Durch eine gesetzliche Versicherungspflicht wird auch verhindert, dass die Betroffenen selbst über den Beginn des Versicherungsschutzes entscheiden und ihn bis zu dem Zeitpunkt hinausschieben, zu dem die anfallenden Krankheitskosten die für die GKV zu entrichtenden Beiträge übersteigen.
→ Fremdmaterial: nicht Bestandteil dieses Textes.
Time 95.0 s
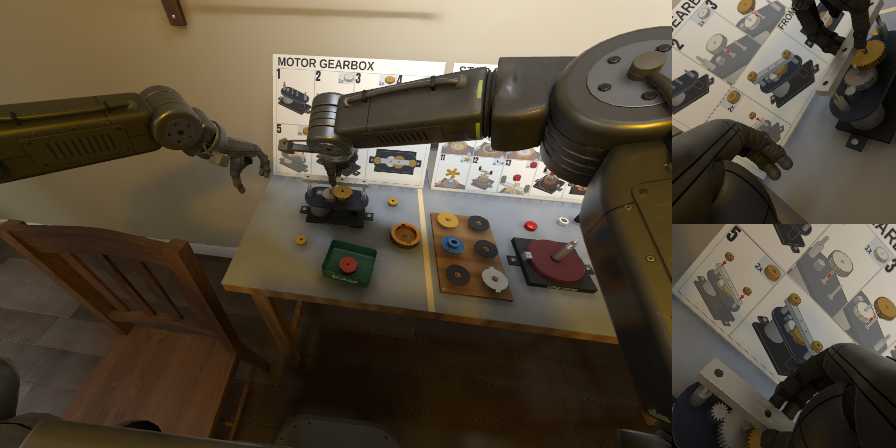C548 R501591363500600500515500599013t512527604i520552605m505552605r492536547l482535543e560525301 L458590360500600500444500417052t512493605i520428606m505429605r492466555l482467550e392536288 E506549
Wer eine Zeit lang nicht seiner Versicherungs- und Beitragspflicht nachgekommen ist, muss nicht bezahlte Beiträge nachzahlen beziehungsweise in der PKV einen Prämienzuschlag leisten.

Versicherungsfreiheit

Die Versicherungspflicht von Arbeitnehmerinnen und Arbeitnehmern, deren Arbeitsentgelt in einem bestehenden Beschäftigungsverhältnis die geltende Jahresarbeitsentgeltgrenze (Versicherungspflichtgrenze) übersteigt, endet mit Ablauf des Kalenderjahres, wenn ihr Arbeitsentgelt auch im folgenden Kalenderjahr die dann geltende Jahresarbeitsentgeltgrenze überschreiten wird. Die allgemeine Versicherungspflichtgrenze liegt im Jahr 2021 bei einem Jahresarbeitsentgelt von 64.350 Euro (beziehungsweise 5.362,50 Euro monatlich). Endet hierdurch die Versicherungspflicht Beschäftigter, haben die Betroffenen grundsätzlich die Möglichkeit, als freiwilliges Mitglied in der gesetzlichen Krankenkasse zu bleiben oder in eine private Krankenversicherung zu wechseln. Die Krankenkasse weist dabei das Mitglied auf das Ende der Versicherungspflicht und die damit bestehende Austrittsmöglichkeit hin. Wird der Austritt innerhalb von zwei Wochen danach erklärt, ist ein sofortiger Wechsel in eine private Krankenversicherung möglich. Wird der Austritt nicht erklärt, setzt sich die bisherige Mitgliedschaft bei der Krankenkasse als freiwillige Mitgliedschaft fort.